The loss of a sense of “we” – what Sacks calls cultural climate change – was caused, he says, by the social revolution of the 1960s, the economic upheaval of the 1980s, and the recent social media revolution with its focus on the presentation of self.
But Sacks was writing in what might be designated the “BC” era – Before Coronavirus. Many of the deficiencies that he correctly identified as dominating our world up to January 1, 2020 were swept away in the unprecedented pandemic era. The media of the time is filled to overflowing with examples of the “We” approach sweeping all before it. Selfless devotion to community interests manifested itself wherever the coronavirus gained hold and multiplied. In the UK the bitter divisions that had dominated the Brexit debate only a few short weeks before simply faded away.
Many people believe that once the pandemic has retreated the world will never be the same again. If this proves to be the case, Sacks will surely rejoice that out of evil, the good that he is advocating emerged – that it was lying dormant, only awaiting an opportunity to manifest itself. He says: “We need to recover the sense of ‘all-of-us-together’”. That much-to-be-wished consummation was surely achieved in the periods of lockdown, self-isolation, and soaring hospital admissions, when literally thousands of people, both professionals and next-door neighbours, came forward to bring relief and comfort to people in difficult circumstances. As Sacks says: “Morality is the capacity to care for others. It is a journey beyond the self.” If he saw this quality diminishing in the BC world he was describing, he would surely recognize that it was in full evidence during the pandemic.
How much of this traditional morality – previously atrophied – will survive is a matter for speculation. Perhaps history will record that it blossomed but briefly, and western society returned unchanged to the BC world that Sacks describes. But perhaps the changes were too profound to be kicked into the side grass, for they were previously unimaginable.

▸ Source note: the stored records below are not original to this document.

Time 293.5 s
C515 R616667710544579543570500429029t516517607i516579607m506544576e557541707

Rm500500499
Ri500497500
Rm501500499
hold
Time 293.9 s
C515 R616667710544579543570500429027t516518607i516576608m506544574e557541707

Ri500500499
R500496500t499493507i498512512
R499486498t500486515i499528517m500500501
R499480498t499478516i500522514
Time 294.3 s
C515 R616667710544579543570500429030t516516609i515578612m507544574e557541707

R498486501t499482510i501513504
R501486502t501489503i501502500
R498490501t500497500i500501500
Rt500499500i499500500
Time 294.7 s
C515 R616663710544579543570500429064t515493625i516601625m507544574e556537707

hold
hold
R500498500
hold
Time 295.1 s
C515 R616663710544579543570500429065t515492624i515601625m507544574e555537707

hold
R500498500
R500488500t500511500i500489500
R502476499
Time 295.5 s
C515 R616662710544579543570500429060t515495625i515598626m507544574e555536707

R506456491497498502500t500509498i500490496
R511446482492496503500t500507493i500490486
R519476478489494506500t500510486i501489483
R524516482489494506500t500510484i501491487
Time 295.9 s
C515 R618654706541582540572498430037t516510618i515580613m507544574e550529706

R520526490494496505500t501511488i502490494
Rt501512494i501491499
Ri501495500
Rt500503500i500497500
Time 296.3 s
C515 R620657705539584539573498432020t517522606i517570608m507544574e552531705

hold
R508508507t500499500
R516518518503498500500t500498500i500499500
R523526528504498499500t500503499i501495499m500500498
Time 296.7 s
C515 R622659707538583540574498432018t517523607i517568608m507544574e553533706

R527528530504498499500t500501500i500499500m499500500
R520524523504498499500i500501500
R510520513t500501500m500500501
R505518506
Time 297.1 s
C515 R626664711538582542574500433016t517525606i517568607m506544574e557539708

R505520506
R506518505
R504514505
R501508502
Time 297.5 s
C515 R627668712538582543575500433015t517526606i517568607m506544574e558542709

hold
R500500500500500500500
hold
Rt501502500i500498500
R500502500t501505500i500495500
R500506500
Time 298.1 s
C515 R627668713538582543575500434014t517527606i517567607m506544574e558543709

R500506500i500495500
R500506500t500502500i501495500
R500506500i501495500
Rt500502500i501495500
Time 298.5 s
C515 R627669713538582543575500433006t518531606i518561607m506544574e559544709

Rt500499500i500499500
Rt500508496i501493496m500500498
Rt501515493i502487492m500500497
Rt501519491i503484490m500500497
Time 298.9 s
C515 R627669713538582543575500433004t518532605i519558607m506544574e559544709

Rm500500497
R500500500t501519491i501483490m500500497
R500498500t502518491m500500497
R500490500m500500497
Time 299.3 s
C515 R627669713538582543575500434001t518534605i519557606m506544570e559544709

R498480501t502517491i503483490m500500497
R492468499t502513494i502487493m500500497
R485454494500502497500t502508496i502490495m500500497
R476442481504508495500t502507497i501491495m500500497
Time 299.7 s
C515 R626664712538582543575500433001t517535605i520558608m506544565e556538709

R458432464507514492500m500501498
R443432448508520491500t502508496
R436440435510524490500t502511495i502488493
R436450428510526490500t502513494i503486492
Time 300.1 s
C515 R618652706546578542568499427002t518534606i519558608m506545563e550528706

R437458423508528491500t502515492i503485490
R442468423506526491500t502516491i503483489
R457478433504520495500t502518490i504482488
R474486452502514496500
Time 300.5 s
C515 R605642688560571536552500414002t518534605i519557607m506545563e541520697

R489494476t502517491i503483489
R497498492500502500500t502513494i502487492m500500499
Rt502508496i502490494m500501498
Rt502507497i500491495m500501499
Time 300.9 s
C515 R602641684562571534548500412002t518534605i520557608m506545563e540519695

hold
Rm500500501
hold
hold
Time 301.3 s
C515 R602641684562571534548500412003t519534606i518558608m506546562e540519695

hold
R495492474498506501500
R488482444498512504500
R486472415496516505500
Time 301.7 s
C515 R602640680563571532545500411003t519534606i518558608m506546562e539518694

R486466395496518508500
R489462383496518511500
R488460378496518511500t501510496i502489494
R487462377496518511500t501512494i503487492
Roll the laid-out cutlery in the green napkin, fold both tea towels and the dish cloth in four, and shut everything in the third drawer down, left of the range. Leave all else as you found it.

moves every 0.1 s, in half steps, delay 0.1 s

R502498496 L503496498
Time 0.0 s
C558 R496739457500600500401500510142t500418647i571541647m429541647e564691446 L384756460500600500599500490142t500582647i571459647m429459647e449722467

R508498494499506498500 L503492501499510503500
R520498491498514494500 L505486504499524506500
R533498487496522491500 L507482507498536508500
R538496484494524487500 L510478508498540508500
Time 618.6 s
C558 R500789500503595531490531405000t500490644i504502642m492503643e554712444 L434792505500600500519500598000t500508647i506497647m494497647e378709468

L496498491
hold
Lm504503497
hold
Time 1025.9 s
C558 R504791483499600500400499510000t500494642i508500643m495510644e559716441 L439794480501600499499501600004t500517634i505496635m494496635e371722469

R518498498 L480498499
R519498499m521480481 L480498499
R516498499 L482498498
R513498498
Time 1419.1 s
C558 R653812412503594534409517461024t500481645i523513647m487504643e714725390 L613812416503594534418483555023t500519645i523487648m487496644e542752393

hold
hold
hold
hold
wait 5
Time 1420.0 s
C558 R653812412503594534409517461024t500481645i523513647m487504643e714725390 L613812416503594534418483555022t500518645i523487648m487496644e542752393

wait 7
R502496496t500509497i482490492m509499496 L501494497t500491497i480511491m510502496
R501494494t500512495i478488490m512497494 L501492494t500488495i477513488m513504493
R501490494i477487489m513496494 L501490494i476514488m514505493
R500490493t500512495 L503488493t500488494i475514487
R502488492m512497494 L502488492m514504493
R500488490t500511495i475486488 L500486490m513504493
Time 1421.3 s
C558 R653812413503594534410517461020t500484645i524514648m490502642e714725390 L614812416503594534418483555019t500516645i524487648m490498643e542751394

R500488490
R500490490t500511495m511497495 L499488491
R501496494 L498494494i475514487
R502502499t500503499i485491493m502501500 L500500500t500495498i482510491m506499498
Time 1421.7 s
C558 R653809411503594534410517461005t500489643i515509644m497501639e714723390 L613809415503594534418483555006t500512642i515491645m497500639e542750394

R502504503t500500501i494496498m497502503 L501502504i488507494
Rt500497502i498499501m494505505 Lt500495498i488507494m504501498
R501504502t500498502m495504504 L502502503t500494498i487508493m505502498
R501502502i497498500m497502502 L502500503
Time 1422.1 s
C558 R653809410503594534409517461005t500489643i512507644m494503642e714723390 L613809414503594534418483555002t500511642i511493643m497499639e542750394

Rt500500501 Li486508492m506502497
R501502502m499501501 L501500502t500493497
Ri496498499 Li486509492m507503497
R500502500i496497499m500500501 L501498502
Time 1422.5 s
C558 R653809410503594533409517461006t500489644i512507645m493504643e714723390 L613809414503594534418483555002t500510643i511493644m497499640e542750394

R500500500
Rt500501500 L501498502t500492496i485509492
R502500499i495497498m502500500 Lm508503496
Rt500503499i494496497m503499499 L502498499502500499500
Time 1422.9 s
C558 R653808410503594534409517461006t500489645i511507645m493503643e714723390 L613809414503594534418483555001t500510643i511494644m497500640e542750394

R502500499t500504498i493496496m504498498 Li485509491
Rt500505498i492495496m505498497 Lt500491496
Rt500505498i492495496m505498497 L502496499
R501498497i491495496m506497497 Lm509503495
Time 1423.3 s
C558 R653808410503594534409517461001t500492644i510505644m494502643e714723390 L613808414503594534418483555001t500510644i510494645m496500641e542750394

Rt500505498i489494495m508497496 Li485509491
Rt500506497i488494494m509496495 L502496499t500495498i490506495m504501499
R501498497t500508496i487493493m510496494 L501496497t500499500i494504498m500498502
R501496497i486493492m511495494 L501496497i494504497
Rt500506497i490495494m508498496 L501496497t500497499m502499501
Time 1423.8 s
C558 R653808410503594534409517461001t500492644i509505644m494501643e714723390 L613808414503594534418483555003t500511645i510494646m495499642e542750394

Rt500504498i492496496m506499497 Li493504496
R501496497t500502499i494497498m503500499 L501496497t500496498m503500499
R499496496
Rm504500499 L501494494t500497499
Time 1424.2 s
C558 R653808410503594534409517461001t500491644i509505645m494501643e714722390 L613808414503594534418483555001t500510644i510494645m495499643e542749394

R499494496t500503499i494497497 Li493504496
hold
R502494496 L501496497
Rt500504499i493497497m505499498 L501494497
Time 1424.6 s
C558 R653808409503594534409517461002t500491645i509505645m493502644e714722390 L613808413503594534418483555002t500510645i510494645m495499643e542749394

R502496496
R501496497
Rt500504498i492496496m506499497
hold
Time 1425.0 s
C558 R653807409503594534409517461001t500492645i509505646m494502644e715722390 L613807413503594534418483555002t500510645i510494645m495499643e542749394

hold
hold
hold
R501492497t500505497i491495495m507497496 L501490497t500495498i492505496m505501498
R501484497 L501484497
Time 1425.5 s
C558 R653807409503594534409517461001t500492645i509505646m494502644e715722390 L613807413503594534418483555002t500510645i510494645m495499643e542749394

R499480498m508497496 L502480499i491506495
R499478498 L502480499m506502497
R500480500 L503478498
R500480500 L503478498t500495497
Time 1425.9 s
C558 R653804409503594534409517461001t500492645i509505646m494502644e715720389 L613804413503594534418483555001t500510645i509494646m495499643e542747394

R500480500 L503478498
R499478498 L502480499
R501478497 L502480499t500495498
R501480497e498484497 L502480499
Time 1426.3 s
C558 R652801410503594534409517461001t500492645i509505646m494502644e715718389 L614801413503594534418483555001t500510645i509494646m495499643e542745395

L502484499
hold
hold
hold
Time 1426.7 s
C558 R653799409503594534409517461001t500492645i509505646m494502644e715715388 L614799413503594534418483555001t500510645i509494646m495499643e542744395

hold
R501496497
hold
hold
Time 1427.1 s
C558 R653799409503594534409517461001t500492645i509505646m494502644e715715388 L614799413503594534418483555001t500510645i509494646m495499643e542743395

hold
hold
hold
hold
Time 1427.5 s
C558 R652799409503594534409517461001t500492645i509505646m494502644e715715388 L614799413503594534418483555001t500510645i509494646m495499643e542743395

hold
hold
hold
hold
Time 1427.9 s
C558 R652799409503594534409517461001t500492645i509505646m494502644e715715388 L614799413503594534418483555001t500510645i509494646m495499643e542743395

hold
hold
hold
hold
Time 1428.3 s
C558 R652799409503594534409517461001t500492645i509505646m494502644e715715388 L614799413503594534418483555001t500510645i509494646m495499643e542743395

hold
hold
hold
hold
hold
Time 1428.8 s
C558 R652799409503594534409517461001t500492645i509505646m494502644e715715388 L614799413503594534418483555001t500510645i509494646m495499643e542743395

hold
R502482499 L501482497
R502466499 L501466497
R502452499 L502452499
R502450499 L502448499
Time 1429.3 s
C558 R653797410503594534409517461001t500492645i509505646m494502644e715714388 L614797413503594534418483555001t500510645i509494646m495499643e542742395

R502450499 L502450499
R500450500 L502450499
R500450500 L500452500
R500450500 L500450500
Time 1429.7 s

One area Sacks singles out for scrutiny is economics. He insists that a nation’s economics needs an ethical dimension, that markets were made to serve people, not the other way around. Could anyone have envisaged governments borrowing billions in order to pay wages for workers who were unable to earn a living, and loans and mortgages for companies forced out of business by the virus?
It is not impossible that the old BC concept of what is owed by government to its citizens has undergone a sea-change, and can never return to what it was.
Sacks maintains that the future of western civilization depends on the whole population becoming involved in rebuilding our common moral foundation. That, he asserts, is how the general public will come to understand that a nation is strong when it cares for the weak, and rich when it cares for the poor. It could be that the coronavirus pandemic that has shaken us to the core has also set us on the path towards achieving Jonathan Sacks’s worthy objective.